The sum was finalized this week and includes billing by state-contracted attorneys and expert witnesses, as well as a $245,000 settlement paid in April to lawyers representing the state's lone abortion clinic in Fargo. The figure does not include staff time dedicated from the state Attorney General's office.

House Majority Leader Al Carlson of Fargo and his Republican Senate counterpart, Rich Wardner of Dickinson, defended the final tally on Friday.

"It was worth every cent for those of us who believe in life," Wardner said of the law, which never took effect but would have banned abortions as early as six weeks of pregnancy — before some women know they are pregnant.

Senate Democratic Minority Leader Mac Schneider of Grand Forks called money spent defending the state's abortion measures "a colossal backfire at the height of fiscal irresponsibility."

Lawyers for the Red River Women's Clinic in Fargo wanted the state to pay for litigation costs after the U.S. Supreme Court in January rejected the state's appeal of a lower court ruling that the 2013 fetal heartbeat law was unconstitutional.

Abortion-rights supporters said it was the strictest anti-abortion measure in the country and an attempt to shutter the Fargo clinic. Republican Gov. Jack Dalrymple called the law "a legitimate attempt by a state Legislature to discover the boundaries of Roe v. Wade."

Fueled by the unprecedented oil bonanza in the western part of the state, North Dakota was uniquely positioned to undertake an expensive legal fight when it passed the fetal heartbeat bill and other anti-abortion measures in 2013 with little debate and with the overwhelming support of Republicans, who wield supermajority control in the Legislature.

At the time, lawmakers also set aside $400,000 to defend lawsuits arising from the abortion laws, and the Legislature added another $400,000 last year.

Billing records obtained by the AP through an open records request show the state also has spent $79,932 defending anti-abortion legislation dating back to 2011.

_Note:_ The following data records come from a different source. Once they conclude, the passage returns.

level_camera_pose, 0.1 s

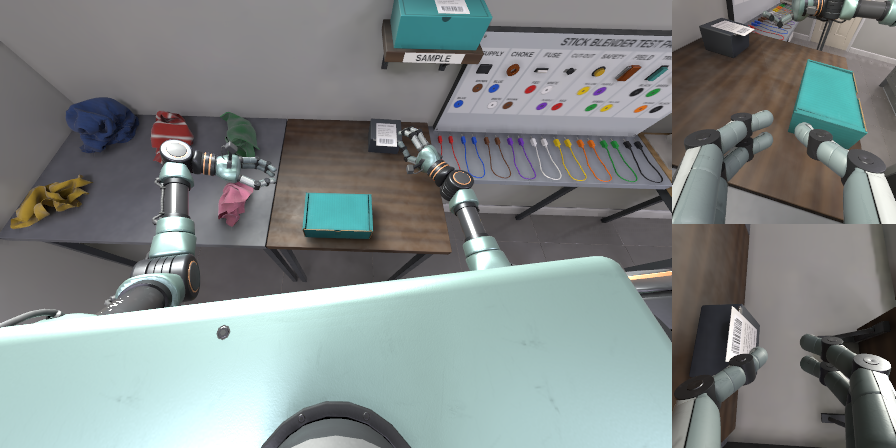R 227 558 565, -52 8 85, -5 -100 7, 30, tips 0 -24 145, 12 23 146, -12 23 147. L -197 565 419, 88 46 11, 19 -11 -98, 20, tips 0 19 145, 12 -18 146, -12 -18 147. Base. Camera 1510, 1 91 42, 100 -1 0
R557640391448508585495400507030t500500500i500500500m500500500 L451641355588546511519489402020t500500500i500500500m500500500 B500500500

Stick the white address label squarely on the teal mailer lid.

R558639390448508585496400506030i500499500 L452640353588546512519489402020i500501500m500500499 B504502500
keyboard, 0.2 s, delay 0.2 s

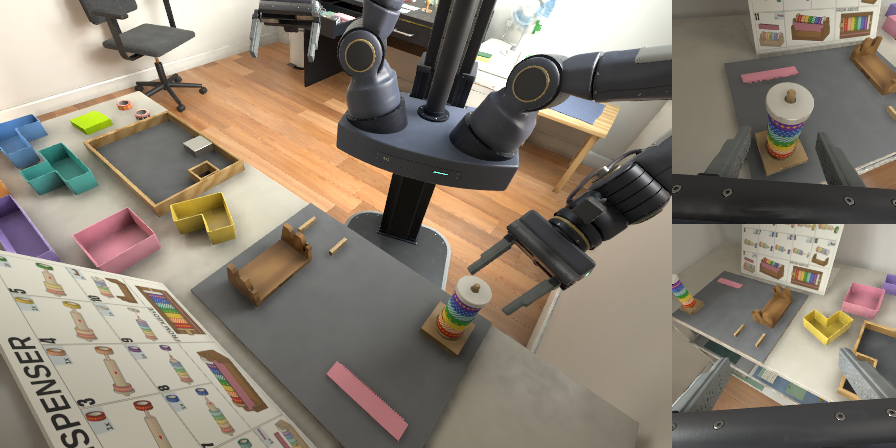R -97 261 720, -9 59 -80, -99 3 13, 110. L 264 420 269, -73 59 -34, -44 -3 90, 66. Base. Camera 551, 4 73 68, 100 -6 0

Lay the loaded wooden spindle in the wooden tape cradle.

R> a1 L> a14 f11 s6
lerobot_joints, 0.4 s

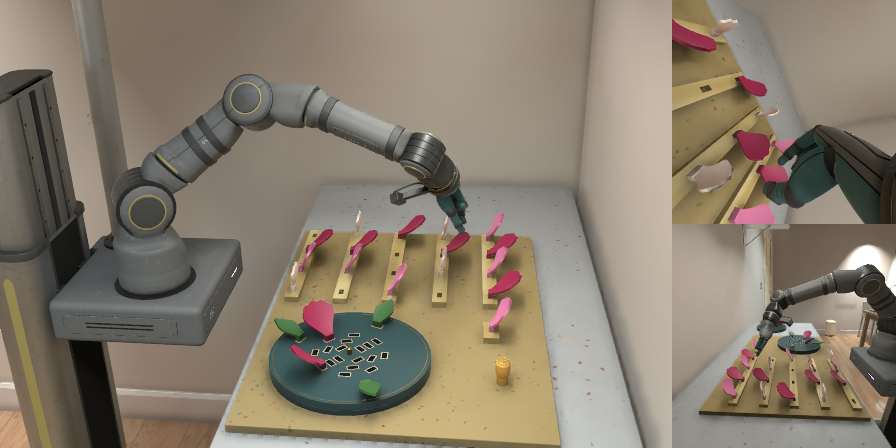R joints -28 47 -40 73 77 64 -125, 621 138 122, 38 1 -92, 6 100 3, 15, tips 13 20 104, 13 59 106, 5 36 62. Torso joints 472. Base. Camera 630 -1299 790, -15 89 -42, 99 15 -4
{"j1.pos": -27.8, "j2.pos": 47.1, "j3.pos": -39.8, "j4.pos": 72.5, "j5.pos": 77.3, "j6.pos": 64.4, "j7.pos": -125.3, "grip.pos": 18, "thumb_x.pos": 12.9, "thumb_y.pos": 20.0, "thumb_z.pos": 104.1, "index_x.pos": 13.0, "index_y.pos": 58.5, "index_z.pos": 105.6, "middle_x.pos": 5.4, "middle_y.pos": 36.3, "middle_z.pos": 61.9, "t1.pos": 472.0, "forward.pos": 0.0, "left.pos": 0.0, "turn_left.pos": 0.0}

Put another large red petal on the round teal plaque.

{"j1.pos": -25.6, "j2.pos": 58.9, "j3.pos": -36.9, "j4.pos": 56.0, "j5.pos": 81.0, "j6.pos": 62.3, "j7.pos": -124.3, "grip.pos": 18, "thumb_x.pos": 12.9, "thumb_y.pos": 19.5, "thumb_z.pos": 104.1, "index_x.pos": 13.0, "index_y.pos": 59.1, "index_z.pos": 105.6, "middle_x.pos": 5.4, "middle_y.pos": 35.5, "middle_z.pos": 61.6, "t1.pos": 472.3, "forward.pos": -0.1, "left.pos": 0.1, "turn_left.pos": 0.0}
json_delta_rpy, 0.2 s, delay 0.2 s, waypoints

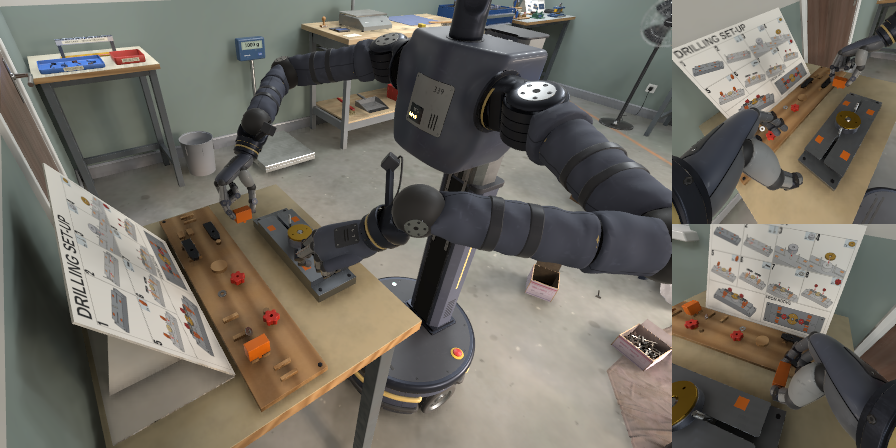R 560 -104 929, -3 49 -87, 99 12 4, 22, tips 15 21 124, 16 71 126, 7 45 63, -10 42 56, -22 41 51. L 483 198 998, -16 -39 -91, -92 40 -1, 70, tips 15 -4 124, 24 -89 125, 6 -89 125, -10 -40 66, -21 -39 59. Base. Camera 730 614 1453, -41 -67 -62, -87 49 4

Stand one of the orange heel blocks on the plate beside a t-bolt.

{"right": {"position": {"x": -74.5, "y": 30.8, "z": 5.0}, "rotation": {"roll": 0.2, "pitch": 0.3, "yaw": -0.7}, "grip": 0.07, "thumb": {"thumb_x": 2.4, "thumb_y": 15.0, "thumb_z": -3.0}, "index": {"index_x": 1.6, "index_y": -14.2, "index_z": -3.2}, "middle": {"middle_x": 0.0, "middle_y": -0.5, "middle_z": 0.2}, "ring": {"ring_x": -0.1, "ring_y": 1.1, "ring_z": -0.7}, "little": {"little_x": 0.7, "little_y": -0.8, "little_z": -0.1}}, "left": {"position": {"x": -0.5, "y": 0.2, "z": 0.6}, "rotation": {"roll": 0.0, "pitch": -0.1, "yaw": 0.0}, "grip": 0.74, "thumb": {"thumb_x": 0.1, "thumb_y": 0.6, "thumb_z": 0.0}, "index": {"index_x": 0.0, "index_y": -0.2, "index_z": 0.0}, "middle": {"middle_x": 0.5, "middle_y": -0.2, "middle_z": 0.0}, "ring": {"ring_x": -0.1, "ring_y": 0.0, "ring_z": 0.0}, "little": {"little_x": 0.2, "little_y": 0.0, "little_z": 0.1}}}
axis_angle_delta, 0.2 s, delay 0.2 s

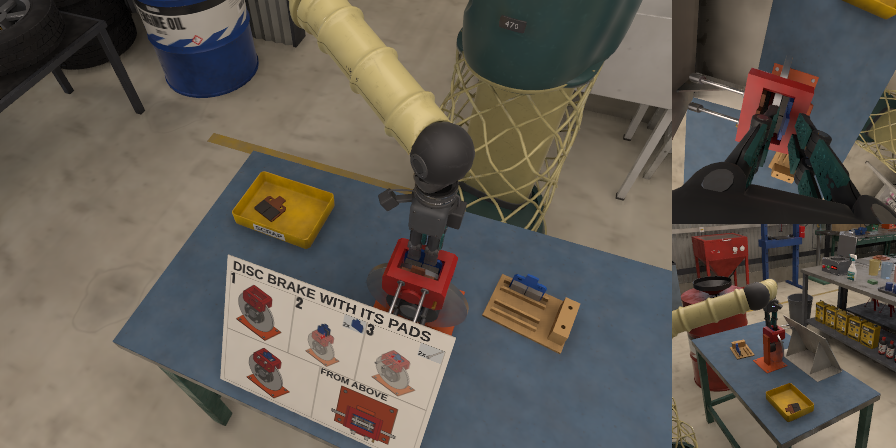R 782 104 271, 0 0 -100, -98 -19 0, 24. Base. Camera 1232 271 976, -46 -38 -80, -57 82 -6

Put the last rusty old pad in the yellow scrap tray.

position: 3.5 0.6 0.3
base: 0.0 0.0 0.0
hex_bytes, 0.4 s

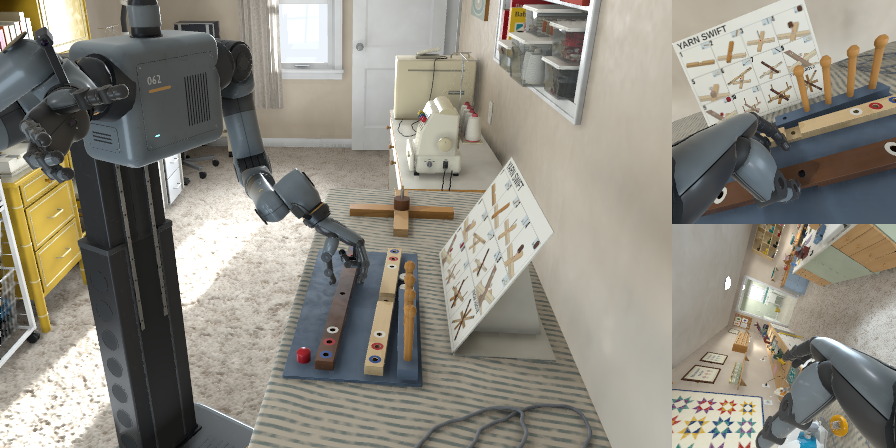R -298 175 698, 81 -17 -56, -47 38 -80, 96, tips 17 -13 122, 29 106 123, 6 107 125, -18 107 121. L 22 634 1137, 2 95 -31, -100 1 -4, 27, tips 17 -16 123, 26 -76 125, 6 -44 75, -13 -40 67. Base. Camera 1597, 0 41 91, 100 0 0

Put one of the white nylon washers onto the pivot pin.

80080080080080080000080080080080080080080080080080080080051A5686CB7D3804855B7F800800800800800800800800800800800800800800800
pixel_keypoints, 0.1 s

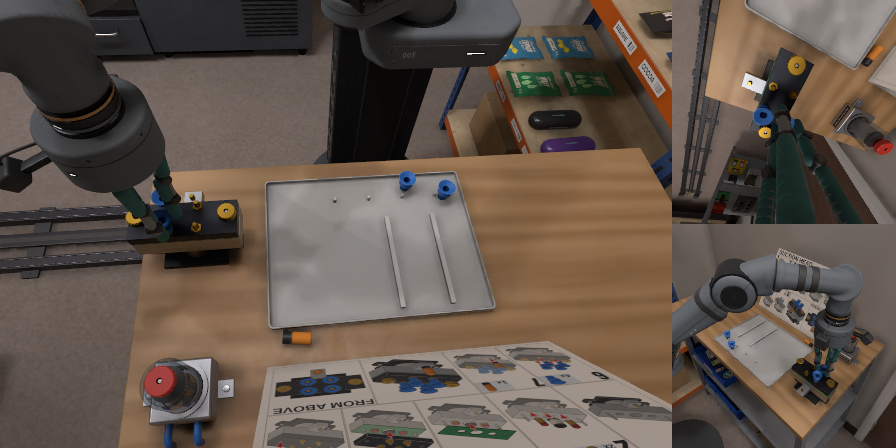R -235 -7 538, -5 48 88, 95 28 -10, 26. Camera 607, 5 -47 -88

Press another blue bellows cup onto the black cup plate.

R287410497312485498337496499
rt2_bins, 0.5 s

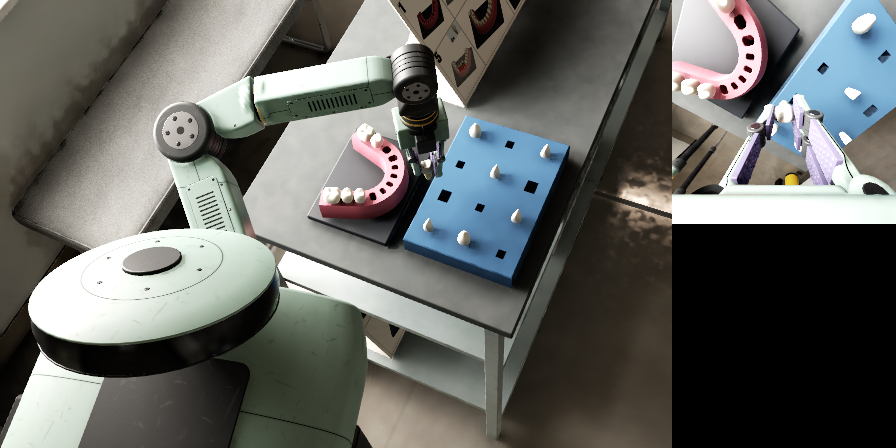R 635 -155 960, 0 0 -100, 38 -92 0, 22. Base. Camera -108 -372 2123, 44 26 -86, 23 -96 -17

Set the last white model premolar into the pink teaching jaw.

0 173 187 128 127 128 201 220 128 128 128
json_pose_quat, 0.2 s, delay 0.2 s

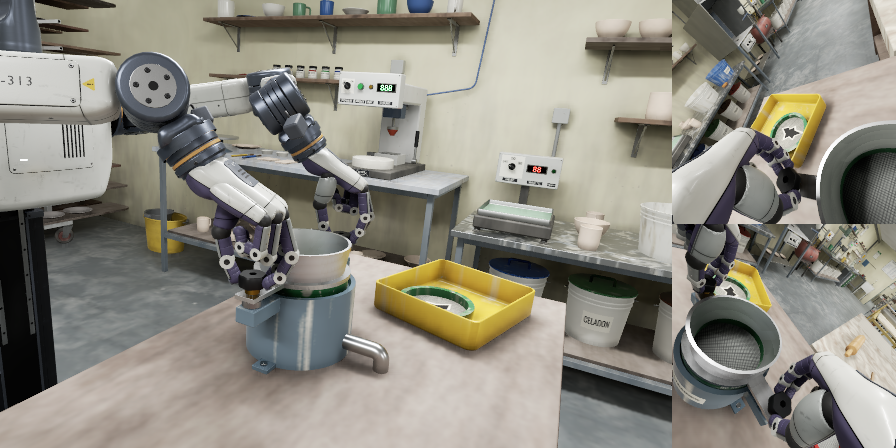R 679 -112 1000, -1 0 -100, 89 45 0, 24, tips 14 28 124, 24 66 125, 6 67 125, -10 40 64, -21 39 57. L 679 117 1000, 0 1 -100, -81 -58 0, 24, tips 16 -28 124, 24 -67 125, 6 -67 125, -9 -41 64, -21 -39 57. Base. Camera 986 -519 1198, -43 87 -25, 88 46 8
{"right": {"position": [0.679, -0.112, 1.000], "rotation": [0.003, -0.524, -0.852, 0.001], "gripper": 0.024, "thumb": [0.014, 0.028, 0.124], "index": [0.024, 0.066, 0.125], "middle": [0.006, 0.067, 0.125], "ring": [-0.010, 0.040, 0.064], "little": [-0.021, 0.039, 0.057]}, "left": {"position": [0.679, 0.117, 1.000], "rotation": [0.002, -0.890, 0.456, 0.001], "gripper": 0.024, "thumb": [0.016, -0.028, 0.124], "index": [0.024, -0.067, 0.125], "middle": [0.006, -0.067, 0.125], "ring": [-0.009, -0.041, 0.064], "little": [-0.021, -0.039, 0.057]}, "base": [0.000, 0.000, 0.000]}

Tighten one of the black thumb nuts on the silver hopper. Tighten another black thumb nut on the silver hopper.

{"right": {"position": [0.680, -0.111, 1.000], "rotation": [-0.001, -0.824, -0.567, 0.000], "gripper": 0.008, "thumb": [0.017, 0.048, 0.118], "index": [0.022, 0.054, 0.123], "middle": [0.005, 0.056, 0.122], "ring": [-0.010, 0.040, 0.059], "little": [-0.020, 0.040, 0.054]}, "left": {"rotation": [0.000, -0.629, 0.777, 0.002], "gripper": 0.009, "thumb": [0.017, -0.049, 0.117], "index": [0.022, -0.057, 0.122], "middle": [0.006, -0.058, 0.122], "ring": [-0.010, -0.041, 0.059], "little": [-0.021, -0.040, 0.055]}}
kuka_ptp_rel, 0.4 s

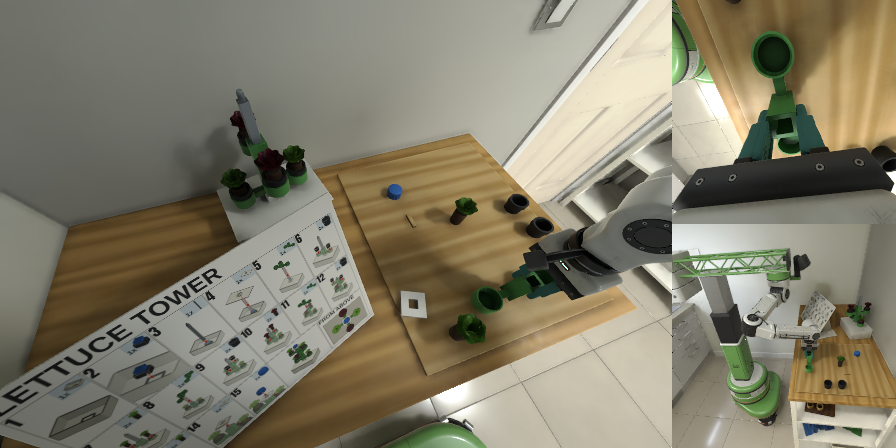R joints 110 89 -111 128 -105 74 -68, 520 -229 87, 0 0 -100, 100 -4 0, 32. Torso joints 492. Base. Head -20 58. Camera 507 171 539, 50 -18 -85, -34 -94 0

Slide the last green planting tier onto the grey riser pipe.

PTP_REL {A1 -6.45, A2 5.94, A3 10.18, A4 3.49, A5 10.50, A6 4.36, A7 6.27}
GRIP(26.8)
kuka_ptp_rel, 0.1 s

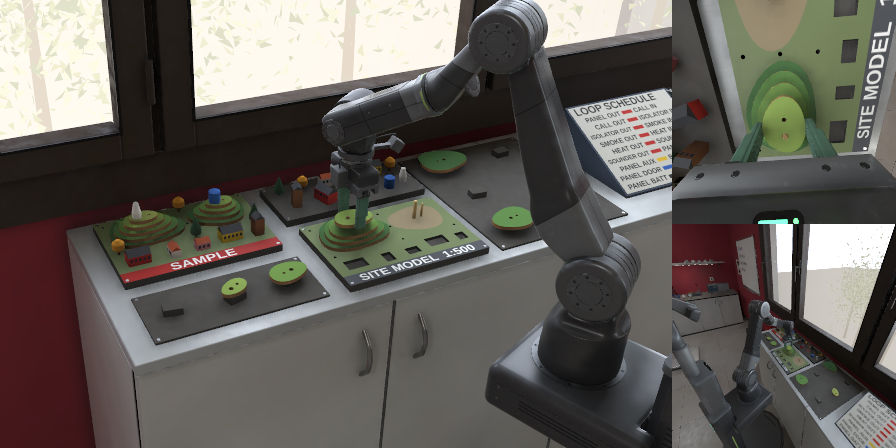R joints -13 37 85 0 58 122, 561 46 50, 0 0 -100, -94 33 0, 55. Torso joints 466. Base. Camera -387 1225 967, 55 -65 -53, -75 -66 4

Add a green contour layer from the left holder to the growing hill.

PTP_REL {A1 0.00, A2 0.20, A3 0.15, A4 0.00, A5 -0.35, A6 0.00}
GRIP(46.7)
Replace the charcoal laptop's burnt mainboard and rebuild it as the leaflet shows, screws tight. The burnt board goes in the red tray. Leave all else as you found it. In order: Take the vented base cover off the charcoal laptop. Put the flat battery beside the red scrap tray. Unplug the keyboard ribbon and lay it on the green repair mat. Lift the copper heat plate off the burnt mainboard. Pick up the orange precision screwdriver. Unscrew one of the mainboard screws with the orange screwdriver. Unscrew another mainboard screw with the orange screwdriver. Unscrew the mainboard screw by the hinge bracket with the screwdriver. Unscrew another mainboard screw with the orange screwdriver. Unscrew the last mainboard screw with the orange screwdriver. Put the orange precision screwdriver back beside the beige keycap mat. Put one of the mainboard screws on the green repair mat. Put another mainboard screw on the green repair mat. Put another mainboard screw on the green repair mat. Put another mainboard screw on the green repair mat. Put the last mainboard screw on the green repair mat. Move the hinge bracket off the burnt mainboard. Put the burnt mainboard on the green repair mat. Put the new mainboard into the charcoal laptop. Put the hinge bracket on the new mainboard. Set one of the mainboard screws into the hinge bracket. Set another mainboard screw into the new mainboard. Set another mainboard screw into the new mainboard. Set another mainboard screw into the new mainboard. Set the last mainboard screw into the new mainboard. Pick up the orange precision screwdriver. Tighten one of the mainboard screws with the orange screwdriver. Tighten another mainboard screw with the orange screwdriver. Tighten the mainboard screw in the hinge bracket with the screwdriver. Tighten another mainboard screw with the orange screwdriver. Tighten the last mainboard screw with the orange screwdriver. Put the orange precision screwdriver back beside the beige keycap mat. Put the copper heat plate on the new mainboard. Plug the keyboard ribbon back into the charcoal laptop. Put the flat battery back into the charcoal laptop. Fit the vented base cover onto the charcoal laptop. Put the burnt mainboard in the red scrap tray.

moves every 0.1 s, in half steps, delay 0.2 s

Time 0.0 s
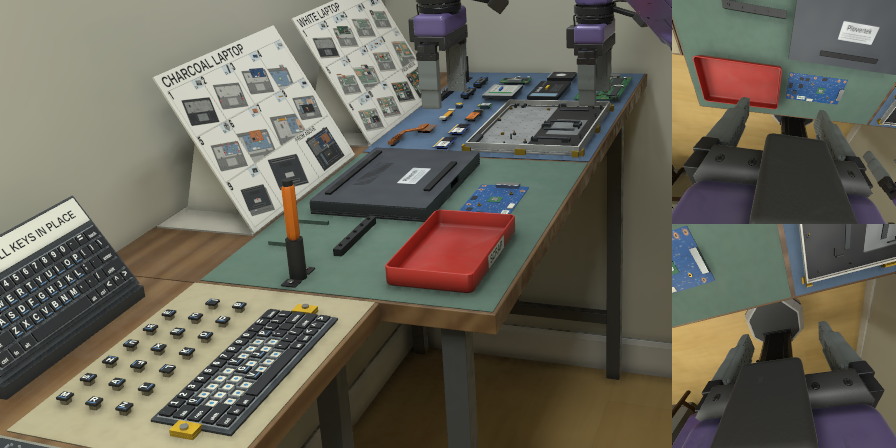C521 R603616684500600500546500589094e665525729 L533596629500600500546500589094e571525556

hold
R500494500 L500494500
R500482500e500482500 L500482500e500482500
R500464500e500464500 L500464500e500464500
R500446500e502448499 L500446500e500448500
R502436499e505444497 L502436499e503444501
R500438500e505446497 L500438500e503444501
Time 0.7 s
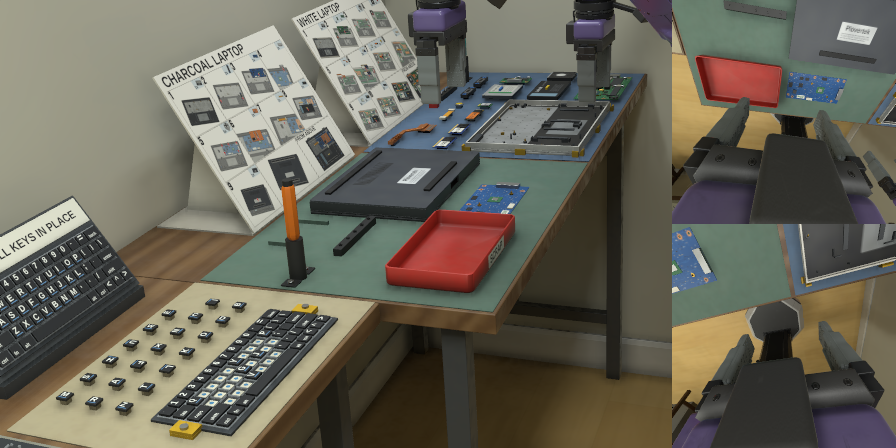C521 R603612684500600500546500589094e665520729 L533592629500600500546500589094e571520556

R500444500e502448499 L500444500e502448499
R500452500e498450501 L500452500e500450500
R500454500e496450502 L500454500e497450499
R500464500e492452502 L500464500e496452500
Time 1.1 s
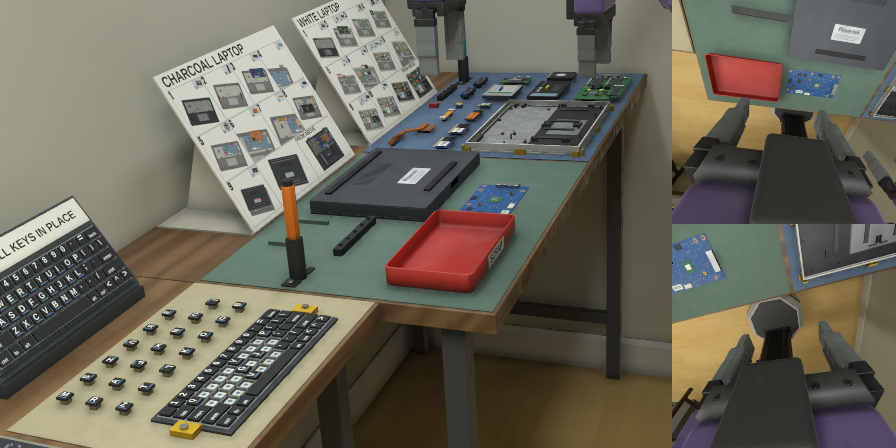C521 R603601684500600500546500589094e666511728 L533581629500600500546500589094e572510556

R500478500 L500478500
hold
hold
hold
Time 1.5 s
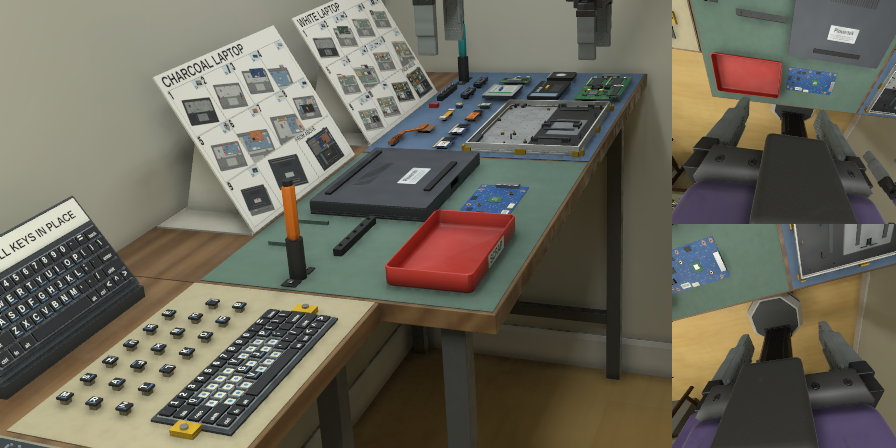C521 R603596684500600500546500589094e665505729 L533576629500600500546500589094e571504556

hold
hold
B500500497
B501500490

Only two measures have gone into effect since 2011: One that prohibits women from having an abortion because a fetus has a genetic defect, such as Down syndrome, and one that requires a doctor who performs abortions to be a physician with hospital-admitting privileges. The clinic did not challenge the genetic defect measure, saying those are never performed. And the clinic's doctors obtained admitting privileges at a local hospital.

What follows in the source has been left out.